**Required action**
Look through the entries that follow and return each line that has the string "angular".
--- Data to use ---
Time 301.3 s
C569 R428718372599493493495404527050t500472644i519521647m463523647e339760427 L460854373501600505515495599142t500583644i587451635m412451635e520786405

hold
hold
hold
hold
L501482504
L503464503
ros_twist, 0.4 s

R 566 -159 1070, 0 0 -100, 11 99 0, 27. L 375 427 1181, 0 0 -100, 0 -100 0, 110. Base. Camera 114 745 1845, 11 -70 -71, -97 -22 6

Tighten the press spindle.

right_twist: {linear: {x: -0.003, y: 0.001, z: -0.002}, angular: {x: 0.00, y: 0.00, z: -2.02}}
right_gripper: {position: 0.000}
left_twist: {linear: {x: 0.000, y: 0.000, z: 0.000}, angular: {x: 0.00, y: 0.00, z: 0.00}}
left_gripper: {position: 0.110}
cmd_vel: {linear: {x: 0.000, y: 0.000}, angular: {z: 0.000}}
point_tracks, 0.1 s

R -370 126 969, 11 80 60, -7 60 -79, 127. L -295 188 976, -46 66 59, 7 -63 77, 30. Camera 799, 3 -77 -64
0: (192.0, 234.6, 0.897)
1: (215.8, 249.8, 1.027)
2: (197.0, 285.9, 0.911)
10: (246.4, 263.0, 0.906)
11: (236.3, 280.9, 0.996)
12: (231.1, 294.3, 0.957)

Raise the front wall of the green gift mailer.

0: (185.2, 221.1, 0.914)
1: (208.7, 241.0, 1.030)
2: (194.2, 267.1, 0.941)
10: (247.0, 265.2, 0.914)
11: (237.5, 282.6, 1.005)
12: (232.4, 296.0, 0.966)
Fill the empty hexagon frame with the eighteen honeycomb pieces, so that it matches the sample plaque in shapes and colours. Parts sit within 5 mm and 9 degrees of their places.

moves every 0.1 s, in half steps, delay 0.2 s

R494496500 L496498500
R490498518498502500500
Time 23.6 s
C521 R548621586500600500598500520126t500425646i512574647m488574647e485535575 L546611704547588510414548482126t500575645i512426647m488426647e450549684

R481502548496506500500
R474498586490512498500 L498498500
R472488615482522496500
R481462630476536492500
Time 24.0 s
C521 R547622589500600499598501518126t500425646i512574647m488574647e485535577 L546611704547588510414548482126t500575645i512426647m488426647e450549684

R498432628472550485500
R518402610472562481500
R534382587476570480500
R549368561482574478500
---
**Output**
right_twist: {linear: {x: -0.003, y: 0.001, z: -0.002}, angular: {x: 0.00, y: 0.00, z: -2.02}}
left_twist: {linear: {x: 0.000, y: 0.000, z: 0.000}, angular: {x: 0.00, y: 0.00, z: 0.00}}
cmd_vel: {linear: {x: 0.000, y: 0.000}, angular: {z: 0.000}}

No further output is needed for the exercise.